How to customize an entity association JOIN ON clause with Hibernate @JoinFormula

Last modified:

Imagine having a tool that can automatically detect JPA and Hibernate performance issues. Wouldn’t that be just awesome?

Well, Hypersistence Optimizer is that tool! And it works with Spring Boot, Spring Framework, Jakarta EE, Java EE, Quarkus, or Play Framework.

So, enjoy spending your time on the things you love rather than fixing performance issues in your production system on a Saturday night!

Introduction

As I explained in this previous article, you can map calculated properties using Hibernate @Formula, and the value is generated at query time.
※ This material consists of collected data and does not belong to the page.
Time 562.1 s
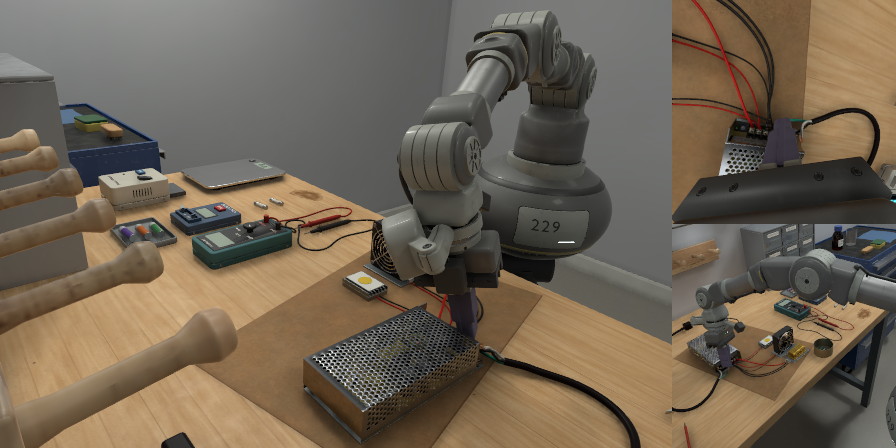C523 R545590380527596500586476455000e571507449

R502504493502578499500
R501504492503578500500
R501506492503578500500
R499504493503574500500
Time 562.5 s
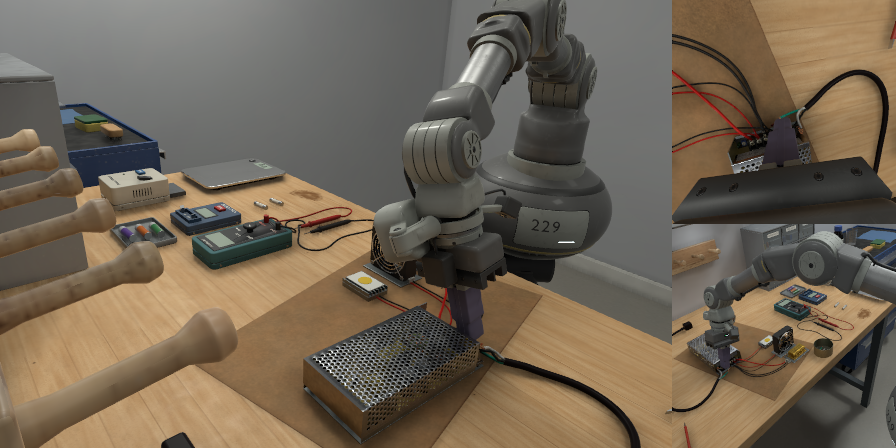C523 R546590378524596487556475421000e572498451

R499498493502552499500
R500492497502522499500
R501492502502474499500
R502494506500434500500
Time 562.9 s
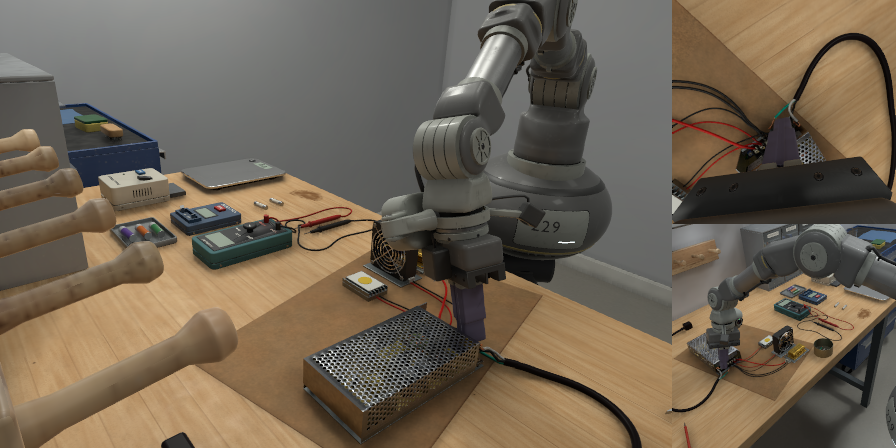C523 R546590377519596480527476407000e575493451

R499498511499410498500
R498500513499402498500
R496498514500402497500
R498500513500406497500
In this post, you’ll see how you can use a custom SQL fragment to customize the JOIN relationship between two entities, or an entity and a collection of embeddable types.

Domain Model

Assuming we have the following entities:

The Language entity is used so that we know how to render the application UI. The Country entity is used so that we can load various country-specific settings, like the associated vatRate.

However, the Account table does not contain any FOREIGN KEY to the Language or Country tables. Instead, the Account entity only defines a Locale attribute, and the Account table looks as follows:

CREATE TABLE Account (
    id int8 NOT NULL ,
    credit float8 ,
    locale VARCHAR(255) ,
    rate float8 ,
    PRIMARY KEY (id)
)

While having two FOREIGN KEY columns: country_id and locale_id would be better, we’ll assume a legacy database schema that cannot be easily modified. For this reason, we need to use the
locale column since it stores info about both language and country. What we need to do is to parse it and extract the country and language codes which can then be used to join the associated Country and Language tables.
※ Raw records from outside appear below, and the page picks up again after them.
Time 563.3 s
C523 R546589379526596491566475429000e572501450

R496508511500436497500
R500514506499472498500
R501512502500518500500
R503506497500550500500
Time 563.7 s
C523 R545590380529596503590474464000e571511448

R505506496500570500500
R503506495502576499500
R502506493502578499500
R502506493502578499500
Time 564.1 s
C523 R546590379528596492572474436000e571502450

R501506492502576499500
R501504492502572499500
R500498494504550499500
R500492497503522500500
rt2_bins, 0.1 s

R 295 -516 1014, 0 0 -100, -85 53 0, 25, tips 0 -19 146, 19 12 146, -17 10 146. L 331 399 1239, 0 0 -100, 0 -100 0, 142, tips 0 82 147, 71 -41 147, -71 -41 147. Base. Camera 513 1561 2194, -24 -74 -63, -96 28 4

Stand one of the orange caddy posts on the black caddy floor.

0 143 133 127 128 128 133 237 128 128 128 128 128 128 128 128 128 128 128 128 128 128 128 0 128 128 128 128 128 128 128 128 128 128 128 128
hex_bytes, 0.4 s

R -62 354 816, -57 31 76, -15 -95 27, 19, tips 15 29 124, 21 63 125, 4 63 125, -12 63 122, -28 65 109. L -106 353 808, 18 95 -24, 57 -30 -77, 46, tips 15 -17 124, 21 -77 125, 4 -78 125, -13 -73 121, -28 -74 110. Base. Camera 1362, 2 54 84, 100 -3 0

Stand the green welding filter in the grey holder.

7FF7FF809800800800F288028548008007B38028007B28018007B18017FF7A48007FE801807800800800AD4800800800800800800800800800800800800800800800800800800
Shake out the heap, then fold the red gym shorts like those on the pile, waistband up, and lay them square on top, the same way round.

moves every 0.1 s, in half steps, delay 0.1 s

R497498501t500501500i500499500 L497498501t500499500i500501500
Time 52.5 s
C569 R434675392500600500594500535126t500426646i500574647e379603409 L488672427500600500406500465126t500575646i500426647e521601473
While JPA doesn’t offer any support for such mapping, Hibernate has long been offering the @JoinFormula annotation.

Therefore, the Account mapping becomes:

@Entity(name = "Account")
public class Account {

    @Id
    private Long id;

    private Double credit;

    private Double rate;

    private Locale locale;

    @ManyToOne(fetch = FetchType.LAZY)
    @JoinFormula(
        "REGEXP_REPLACE(locale, '\\w+_(\\w+)[_]?', 
        '\\1')" 
    )
    private Country country;

    @ManyToOne(fetch = FetchType.LAZY)
    @JoinFormula(
        "REGEXP_REPLACE(locale, '(\\w+)_.*', 
        '\\1')"
    )
    private Language language;

    //Getters and setters omitted for brevity
}

The @ManyToOne associations are using FetchType.LAZY because EAGER fetching is a code smell.

The @JoinFormula uses the awesome REGEXP_REPLACE function which is supported by PostgreSQL, Oracle or MariaDB.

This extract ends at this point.